The NemoStation team has open-sourced Marlin 2B, a video vision-language model fine-tuned from Qwen3.5-2B. It is specifically designed for two practical development scenarios: ‘what happens in the video’ and ‘when it happens’, offering two distinct invocation modes. In caption mode, users input a video and receive a structured dictionary containing a general scene description along with a list of events marked by precise timestamps in seconds (for instance, «<14.3 – 18.2> A person pushes a door open»). The find mode accepts natural language queries and returns the start and end timestamps of relevant segments within the video. Both modes can be accessed via the standard HF transformers API without any extra wrappers.
In benchmark tests, Marlin 2B ranks first among all 2B-parameter models on CaReBench, a fine-grained captioning benchmark. On TimeLens-Bench, a temporal localization evaluation suite, it outperforms Qwen2.5-VL-7B by +6.4 mIoU and matches Gemini-2.0-Flash in performance. On DREAM-1K, it performs between Tarsier-34B and Gemini-1.5-Pro, making it the strongest open-source video model under the 2B parameter threshold when balancing dense description capabilities with accurate time tracking.

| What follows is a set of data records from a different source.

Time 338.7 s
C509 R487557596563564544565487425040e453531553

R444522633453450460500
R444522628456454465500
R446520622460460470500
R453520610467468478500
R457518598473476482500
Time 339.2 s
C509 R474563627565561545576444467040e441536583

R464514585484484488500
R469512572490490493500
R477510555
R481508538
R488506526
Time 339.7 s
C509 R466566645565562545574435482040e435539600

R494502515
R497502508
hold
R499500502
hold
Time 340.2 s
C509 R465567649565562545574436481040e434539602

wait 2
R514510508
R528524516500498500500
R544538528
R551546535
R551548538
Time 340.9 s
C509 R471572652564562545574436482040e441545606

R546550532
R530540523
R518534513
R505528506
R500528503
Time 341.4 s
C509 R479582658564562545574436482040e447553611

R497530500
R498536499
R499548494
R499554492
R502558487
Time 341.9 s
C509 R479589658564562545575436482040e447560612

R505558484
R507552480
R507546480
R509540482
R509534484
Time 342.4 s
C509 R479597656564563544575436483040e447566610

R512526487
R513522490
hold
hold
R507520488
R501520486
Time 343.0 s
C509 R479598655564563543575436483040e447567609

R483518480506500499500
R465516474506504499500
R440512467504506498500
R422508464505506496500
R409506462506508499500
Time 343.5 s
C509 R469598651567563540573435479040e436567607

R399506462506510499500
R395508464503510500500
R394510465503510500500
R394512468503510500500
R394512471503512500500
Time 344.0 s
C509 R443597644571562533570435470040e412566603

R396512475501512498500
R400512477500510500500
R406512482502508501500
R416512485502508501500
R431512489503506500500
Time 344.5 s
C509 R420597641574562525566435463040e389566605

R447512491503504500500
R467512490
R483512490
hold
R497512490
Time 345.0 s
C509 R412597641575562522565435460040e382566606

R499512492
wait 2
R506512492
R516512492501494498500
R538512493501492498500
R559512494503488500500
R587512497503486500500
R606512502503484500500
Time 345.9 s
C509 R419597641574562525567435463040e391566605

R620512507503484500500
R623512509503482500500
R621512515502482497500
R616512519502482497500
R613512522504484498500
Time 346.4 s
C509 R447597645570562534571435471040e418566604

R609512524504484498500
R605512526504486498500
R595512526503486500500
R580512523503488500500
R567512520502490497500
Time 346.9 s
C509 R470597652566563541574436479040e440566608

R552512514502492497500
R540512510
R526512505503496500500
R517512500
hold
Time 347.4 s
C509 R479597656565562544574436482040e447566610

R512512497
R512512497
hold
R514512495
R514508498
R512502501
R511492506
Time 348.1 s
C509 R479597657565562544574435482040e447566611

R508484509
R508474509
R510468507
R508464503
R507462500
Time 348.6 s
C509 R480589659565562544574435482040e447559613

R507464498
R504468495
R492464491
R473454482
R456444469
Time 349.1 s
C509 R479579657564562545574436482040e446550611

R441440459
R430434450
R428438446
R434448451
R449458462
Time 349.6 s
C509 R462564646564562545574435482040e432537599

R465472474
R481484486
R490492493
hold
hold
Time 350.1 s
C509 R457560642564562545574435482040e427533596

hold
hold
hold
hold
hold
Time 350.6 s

Training followed a two-phase approach: first, supervised fine-tuning (SFT) was performed using roughly 400,000 high-quality video clips re-labeled via Gemini-3-Flash’s reasoning mode and subsequently verified by human reviewers; later, alignment was achieved through SimPO preference optimization. The entire training process was completed on a single H100 GPU. To run Marlin 2B locally, users need transformers version 5.7.0 or newer, torch 2.11.0+, plus torchcodec. It runs smoothly even on consumer-grade GPUs or Mac systems equipped with a 16GB M1 chip, and also integrates seamlessly with inference frameworks like vLLM and Swift. Model weights are distributed free of charge upon request, though commercial usage requires prior authorization from the team per the BSL-1.1 license terms.